The code from Dropbox is good, but uses delegates for everything.  I didn't want to have lots of checks for "file download complete" to see what to do with it next--edit/view, email it, upload it to an FTP server, or any of the other things.  With several operations potentially happening at the same time, that could get confusing :)

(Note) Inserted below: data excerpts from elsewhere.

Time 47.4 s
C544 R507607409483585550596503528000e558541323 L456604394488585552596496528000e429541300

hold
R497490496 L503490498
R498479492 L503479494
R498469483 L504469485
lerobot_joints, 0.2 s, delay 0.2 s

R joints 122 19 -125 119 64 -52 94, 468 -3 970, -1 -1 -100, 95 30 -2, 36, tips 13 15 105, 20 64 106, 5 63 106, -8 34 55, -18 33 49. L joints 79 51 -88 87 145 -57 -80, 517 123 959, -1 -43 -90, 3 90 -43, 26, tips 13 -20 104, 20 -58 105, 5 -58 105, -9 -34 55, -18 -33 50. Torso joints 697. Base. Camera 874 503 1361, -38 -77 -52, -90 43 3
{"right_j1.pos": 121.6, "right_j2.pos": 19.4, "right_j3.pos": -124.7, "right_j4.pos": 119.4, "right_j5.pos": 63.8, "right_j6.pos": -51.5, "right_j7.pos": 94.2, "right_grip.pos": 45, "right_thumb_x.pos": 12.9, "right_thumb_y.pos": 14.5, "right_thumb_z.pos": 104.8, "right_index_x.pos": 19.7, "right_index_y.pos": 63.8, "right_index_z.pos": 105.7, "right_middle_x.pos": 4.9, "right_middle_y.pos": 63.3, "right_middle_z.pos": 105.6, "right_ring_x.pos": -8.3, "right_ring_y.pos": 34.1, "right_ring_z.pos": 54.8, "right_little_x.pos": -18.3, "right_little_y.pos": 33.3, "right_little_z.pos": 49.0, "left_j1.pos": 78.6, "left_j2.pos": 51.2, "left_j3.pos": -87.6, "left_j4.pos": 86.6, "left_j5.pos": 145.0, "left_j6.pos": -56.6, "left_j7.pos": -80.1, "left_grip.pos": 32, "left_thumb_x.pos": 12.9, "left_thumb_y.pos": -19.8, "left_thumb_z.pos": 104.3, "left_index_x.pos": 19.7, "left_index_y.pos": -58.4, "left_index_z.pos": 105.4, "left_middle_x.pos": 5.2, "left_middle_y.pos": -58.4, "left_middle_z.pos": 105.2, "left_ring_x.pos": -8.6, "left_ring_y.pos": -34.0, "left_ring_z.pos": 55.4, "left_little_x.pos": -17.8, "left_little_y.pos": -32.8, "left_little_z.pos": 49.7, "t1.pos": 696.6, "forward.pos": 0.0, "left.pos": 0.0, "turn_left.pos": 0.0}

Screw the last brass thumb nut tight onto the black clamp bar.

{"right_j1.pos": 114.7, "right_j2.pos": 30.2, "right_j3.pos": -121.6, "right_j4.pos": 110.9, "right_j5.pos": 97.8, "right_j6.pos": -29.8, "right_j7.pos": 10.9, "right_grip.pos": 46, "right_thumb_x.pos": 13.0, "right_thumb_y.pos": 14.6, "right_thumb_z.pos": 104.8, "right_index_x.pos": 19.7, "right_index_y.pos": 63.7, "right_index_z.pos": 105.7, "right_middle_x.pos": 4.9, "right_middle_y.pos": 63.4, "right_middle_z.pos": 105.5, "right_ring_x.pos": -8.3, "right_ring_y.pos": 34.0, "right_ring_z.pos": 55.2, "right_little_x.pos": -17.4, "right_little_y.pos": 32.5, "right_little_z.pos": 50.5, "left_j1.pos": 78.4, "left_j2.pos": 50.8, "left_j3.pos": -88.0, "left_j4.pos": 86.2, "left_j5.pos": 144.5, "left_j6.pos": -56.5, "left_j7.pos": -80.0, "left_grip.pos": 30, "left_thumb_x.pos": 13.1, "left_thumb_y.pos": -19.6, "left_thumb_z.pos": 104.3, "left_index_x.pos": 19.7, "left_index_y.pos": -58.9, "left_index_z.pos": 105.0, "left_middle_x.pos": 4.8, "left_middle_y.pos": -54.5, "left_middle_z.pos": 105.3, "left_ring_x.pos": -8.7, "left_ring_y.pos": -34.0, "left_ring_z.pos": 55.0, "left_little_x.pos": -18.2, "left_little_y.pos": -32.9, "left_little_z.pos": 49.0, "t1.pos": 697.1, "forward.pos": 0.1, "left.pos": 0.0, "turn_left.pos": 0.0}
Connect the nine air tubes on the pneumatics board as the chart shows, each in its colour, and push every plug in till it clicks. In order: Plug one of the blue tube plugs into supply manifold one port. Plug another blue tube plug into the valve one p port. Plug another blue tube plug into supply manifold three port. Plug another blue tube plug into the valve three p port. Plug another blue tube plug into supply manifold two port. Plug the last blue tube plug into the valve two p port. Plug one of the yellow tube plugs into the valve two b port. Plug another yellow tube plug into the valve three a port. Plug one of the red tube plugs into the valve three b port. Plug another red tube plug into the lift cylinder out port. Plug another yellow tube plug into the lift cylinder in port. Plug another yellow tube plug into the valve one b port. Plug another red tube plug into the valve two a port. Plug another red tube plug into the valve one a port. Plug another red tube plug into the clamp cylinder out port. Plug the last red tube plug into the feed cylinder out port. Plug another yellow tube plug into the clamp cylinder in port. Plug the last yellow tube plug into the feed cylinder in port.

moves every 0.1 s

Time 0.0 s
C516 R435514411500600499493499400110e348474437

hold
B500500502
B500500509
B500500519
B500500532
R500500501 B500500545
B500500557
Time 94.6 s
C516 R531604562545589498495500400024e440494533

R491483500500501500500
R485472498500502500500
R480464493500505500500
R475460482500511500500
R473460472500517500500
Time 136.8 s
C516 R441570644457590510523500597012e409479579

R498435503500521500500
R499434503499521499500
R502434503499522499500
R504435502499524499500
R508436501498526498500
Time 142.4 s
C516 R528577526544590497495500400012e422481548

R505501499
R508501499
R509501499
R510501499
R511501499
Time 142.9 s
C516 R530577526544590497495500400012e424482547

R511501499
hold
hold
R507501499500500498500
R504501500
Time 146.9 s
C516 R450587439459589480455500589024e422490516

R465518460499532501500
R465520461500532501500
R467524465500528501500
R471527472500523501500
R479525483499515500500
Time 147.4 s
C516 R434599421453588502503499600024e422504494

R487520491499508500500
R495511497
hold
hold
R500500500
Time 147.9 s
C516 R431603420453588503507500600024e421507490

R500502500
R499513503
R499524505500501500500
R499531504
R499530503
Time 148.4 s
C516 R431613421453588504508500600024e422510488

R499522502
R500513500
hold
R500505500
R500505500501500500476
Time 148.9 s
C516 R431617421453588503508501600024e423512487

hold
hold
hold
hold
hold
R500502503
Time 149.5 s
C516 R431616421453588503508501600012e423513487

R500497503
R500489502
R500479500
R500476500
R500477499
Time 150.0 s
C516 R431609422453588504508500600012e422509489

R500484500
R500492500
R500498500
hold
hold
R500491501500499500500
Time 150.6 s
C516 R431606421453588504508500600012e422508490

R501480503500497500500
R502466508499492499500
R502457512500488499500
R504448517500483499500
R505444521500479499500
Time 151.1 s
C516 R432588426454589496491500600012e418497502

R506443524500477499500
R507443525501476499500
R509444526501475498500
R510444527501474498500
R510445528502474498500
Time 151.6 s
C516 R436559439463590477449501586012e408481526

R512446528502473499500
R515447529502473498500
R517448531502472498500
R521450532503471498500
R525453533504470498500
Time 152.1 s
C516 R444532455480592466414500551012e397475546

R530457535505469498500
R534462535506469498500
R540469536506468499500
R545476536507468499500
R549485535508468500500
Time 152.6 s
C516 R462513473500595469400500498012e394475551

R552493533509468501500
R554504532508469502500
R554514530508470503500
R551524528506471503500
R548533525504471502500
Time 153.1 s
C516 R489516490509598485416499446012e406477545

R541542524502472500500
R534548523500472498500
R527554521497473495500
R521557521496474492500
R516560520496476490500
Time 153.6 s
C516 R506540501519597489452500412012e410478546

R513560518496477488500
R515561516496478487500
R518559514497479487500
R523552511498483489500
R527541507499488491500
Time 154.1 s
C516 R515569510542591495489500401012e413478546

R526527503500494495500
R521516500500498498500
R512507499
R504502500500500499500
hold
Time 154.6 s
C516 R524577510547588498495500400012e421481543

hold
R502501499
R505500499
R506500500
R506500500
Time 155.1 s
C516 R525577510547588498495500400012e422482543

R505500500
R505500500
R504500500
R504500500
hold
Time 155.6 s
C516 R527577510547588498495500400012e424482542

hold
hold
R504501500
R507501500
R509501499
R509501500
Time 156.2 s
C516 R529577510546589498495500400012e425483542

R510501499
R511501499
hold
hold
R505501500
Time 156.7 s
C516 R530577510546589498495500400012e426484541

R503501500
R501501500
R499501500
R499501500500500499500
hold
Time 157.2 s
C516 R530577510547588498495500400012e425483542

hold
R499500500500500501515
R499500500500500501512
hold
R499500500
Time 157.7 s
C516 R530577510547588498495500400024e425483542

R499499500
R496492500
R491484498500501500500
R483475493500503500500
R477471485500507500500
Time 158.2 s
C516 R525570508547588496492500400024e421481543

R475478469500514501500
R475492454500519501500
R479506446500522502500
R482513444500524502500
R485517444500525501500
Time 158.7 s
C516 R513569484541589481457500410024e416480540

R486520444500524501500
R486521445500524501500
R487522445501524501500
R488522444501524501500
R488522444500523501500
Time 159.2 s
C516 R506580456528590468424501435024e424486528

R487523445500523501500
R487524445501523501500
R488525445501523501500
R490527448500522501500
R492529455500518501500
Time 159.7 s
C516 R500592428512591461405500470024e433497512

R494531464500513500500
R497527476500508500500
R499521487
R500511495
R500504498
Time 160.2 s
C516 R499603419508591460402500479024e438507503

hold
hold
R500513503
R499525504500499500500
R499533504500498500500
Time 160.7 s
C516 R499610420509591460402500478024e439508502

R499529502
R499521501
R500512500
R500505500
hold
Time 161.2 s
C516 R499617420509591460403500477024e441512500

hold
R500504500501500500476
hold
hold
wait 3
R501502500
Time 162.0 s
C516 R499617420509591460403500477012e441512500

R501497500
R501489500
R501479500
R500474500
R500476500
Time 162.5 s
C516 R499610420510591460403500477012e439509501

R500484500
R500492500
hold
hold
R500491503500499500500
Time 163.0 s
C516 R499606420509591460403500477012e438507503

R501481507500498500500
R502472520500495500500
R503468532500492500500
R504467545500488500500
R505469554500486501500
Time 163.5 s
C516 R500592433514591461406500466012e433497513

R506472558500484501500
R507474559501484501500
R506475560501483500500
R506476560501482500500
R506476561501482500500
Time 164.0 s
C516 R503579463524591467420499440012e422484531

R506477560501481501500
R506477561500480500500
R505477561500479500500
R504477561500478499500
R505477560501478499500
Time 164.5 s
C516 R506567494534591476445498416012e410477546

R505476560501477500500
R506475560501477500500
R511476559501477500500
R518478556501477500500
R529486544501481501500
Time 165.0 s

So I made a little wrapper for the DBRestClient to do Blocks.  The code for getting the metadata, like a folder's contents or details about a file, is below.  There are similar functions for all the other things, uploading or downloading files, etc.  I'll post all that once the new version of FTP is out.  (But as you can see it's a dozen or so lines of code for each one you'd want to do so pretty easy to add yourself.)


The .h
@interface DBRestClientBlock : DBRestClient 

@property (nonatomic, copy)  void (^loadedMetadata)(DBMetadata *metadata, NSError *error);

+ (DBRestClientBlock*)dbClient;

@end


The .m
@implementation DBRestClientBlock //DBRestClientDelegate

+ (DBRestClientBlock*)dbClient {
    DBRestClientBlock    *dbBlock = [[[DBRestClientBlock alloc] initWithSession:[DBSession sharedSession]] autorelease];
    dbBlock.delegate = dbBlock;
    return dbBlock;
}

//Metadata Downloading...
- (void)restClient:(DBRestClient *)client loadedMetadata:(DBMetadata *)metadata {
    NSLog(@"loadedMetadata");
    if (self.loadedMetadata) {
        self.loadedMetadata(metadata, nil);
    }
}
- (void)restClient:(DBRestClient*)client loadMetadataFailedWithError:(NSError*)error {
    NSLog(@"loadMetadataFailedWithError");
    if (self.loadedMetadata) {
        self.loadedMetadata(nil, error);
    }
}
@end


Then you get to do nice bits like:

DBRestClientBlock   *dbClient = [[DBRestClientBlock dbClient] retain];
dbClient.loadedMetadata = ^(DBMetadata *metadata, NSError *error) {
        if (metadata) {   
     //Do something with the results
        }
        if (error) {
            NSLog(@"loadedMetadataError: %@", error);
        }
        [dbClient release];
};
 
[dbClient loadMetadata:pathToLoad];


(I've also got a manager class, that caches these DBRestClientBlock objects too.)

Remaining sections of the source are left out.